Fig. 2 is an XRD pattern of iron phosphate prepared by the recycling preparation method of fig. 1.
Fig. 3 is an SEM image of iron phosphate prepared by the recycling manufacturing method of fig. 1.
Detailed Description
The technical solutions in the embodiments of the present invention will be clearly and completely described below with reference to the drawings in the embodiments of the present invention, and it is obvious that the described embodiments are only a part of the embodiments of the present invention, and not all of the embodiments. All other embodiments, which can be derived by a person skilled in the art from the embodiments given herein without making any creative effort, shall fall within the protection scope of the present invention.

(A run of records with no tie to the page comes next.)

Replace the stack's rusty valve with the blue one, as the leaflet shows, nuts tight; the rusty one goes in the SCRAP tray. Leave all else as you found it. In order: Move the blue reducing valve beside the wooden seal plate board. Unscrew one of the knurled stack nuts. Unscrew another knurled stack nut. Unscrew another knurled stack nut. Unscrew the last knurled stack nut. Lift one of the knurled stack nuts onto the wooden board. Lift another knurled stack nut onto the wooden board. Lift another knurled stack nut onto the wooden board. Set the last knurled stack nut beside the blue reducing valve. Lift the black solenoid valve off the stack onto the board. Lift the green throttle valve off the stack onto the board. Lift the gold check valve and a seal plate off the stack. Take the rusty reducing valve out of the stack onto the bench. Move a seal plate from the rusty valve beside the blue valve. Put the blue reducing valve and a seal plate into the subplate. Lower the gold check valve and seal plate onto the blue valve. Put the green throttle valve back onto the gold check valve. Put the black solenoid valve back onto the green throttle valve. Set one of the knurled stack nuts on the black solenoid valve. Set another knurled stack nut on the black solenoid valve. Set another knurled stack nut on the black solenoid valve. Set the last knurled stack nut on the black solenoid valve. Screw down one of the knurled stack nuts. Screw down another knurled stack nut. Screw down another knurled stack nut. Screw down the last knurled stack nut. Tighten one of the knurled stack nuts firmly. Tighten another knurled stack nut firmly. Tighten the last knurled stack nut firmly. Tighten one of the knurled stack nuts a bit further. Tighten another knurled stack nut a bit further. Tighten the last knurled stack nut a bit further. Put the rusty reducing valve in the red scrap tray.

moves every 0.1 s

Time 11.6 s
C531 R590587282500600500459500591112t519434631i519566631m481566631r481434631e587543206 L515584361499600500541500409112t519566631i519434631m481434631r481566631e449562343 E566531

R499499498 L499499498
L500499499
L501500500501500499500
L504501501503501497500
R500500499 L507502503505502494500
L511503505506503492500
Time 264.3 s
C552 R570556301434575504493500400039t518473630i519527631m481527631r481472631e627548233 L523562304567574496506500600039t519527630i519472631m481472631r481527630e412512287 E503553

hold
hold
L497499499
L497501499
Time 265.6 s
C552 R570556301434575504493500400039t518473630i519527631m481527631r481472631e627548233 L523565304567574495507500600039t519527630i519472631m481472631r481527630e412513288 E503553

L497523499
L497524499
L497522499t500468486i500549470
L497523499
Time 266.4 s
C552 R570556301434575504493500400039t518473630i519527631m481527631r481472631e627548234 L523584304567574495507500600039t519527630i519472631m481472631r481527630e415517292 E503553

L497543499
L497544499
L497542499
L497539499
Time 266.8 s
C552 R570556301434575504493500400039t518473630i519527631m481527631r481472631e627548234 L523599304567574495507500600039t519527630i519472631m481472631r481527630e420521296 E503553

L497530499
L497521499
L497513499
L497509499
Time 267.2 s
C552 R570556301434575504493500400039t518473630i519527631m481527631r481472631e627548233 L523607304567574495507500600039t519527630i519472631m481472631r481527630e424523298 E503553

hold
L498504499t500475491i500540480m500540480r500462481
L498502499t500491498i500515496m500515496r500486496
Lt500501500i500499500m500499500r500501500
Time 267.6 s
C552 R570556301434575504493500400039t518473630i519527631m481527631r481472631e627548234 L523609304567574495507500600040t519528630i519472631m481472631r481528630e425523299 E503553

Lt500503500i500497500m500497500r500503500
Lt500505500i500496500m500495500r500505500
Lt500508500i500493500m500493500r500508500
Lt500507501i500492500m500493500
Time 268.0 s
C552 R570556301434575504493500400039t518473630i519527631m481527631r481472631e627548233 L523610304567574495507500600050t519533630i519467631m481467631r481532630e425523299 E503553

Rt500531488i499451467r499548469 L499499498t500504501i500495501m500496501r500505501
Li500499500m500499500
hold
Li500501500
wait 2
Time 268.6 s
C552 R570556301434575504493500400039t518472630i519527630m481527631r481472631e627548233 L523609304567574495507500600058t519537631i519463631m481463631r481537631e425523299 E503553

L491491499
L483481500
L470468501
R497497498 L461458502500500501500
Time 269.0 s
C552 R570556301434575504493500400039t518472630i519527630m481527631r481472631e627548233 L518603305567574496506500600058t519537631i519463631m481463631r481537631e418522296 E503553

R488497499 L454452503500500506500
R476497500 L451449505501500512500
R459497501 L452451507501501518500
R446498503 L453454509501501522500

Unless defined otherwise, all technical and scientific terms used herein have the same meaning as commonly understood by one of ordinary skill in the art to which this invention belongs. The terminology used in the description of the invention herein is for the purpose of describing particular embodiments only and is not intended to be limiting of the invention. As used herein, the term "or/and" includes any and all combinations of one or more of the associated listed items.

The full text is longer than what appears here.